Я развернулась и решительно пошла к выходу. И когда я уже схватилась за дверную ручку, я услышала слабое: «Не уходи».
Мы пили чай — я и Клим. Маргарита ушла в деревню по своим делам.
С того дня прошло две недели. Я старалась приходить к Сычихе — к ее сыну — как можно чаще. Мне было с ним интересно. Даже весело. Он очень внимательно слушал мою болтовню, деревенские новости; сам говорил так ладно, иногда шутил (особенно удачно у него получалось подшучивать надо мной), что-то рассказывал — даже из своей прошлой жизни. Только об одном мы не говорили — о Ядвиге.
…Однажды я пришла, а он — не выходит из подпола, нездоровилось ему, раны зудели — нужен был холод. Тогда я сама спустилась вниз — хотя бы сказать «здравствуй». Он взял шерстяной плед и закутал меня с головы до ног, усадил на свою кровать. Сам сел напротив. Мы долго так просидели, за разговорами. И он ни разу не поморщился, не дернулся — как будто у него ничего не болело…
…Старый нож, который я взяла из кухонного сундука, я отдала Климу.

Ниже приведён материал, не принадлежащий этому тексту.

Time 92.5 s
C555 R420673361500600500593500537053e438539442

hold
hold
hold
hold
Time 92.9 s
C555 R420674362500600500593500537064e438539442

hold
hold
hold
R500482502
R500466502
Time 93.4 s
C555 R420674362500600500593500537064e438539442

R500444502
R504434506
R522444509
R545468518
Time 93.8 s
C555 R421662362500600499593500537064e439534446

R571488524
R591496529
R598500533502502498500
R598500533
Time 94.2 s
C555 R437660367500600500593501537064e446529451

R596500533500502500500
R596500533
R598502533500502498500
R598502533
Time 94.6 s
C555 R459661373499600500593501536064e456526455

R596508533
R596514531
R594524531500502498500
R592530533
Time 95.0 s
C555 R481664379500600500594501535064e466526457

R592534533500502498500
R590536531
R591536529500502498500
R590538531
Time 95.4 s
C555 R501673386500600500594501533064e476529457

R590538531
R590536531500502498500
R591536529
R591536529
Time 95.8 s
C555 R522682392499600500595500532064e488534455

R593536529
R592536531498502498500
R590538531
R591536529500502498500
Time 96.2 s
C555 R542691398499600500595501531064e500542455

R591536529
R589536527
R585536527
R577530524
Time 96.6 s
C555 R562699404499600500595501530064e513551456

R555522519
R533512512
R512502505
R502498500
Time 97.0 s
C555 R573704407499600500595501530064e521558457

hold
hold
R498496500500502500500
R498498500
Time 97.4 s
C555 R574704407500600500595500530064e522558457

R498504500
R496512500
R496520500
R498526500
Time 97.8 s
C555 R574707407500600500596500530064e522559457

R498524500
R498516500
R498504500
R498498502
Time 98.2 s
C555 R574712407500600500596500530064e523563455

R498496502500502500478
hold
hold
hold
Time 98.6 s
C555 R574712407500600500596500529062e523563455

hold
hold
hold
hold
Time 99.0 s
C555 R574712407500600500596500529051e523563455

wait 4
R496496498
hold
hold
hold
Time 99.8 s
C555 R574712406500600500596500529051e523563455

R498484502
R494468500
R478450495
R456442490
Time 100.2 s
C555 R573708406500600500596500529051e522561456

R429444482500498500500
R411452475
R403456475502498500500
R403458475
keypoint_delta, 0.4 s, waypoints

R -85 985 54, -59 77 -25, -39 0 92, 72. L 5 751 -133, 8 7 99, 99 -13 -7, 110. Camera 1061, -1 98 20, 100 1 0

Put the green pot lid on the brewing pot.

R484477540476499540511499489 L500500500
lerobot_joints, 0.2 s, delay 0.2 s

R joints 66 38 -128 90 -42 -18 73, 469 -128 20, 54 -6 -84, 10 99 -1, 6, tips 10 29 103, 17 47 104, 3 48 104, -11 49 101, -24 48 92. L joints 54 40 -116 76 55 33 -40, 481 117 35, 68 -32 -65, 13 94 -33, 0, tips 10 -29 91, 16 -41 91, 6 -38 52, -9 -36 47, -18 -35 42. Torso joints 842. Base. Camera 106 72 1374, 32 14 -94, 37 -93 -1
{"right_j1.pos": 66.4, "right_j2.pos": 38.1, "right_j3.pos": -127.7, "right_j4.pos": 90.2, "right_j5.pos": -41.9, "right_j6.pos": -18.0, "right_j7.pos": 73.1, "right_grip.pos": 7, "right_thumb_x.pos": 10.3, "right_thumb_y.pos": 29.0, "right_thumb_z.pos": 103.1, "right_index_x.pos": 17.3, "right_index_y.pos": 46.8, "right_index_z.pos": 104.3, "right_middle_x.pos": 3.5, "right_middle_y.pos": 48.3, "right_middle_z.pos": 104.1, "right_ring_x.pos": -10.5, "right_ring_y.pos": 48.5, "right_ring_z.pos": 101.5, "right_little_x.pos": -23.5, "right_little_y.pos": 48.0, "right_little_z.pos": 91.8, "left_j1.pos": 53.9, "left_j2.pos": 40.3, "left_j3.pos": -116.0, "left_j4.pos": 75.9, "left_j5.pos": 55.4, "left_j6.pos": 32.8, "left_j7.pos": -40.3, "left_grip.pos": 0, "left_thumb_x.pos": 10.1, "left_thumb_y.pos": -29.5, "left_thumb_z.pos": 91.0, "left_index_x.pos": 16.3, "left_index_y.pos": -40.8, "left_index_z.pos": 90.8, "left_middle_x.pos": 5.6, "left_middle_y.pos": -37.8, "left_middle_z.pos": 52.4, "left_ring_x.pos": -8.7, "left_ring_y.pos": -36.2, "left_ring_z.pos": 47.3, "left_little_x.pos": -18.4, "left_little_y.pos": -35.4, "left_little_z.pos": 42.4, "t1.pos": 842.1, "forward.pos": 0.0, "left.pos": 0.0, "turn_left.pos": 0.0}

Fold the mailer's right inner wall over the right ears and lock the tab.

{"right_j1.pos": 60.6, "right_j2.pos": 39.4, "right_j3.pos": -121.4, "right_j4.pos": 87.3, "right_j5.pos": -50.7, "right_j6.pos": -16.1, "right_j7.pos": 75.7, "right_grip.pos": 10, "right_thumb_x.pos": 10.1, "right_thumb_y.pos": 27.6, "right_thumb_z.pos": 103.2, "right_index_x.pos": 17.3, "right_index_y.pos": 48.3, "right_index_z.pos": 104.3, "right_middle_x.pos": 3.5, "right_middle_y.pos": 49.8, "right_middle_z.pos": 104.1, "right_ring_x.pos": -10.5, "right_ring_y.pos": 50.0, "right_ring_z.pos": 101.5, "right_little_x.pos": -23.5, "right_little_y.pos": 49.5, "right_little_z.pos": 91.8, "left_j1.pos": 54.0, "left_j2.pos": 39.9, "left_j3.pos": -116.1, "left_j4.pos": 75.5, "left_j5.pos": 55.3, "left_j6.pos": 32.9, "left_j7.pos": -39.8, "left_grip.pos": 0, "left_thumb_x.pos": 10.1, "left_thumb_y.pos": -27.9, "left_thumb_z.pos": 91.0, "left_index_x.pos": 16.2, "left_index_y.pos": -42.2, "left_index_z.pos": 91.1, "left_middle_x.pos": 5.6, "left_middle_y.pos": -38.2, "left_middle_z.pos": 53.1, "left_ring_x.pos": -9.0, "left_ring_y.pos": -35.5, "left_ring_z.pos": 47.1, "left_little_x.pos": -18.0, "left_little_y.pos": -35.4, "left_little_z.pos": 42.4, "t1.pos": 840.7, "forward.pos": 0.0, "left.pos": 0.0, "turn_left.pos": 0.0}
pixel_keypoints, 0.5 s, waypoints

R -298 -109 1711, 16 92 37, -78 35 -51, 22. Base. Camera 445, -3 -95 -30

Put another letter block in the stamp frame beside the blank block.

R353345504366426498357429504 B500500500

И попросила починить. Мне казалось, что это придаст ему сил — чувствовать себя полезным и нужным. И займет время, которое для него тянется, наверное, очень медленно. Он выполнил мою просьбу. Как, я не знаю. Но когда он вернул мне его, на ноже красовалась новая рукоятка — вытесанная из камня… С тех пор я старалась принести ему какую-нибудь работу, а он дарил мне что-нибудь — чаще, вырезанное из дерева, реже — извлеченное из камня.
Мы пили чай. Молчали. Я изредка украдкой посматривала на него. И краем глаза видела, что он делает то же самое.
Я уже привыкла к своим новым ощущениям — едва заметным покалываниям иголочек изнутри. Когда я находилась рядом с Климом — я постоянно чувствовала колдовство, но в последнее время уже перестала обращать на него внимание.
— Скажи мне, Грета, — наконец, произнес он, — зачем тебе дружба с таким, как я? — он взглянул на меня.
— Я — урод, чудовище. Я давно не смотрелся в зеркало, но могу представить, насколько все это неприятно и противно. Зачем я тебе нужен?.. Зачем?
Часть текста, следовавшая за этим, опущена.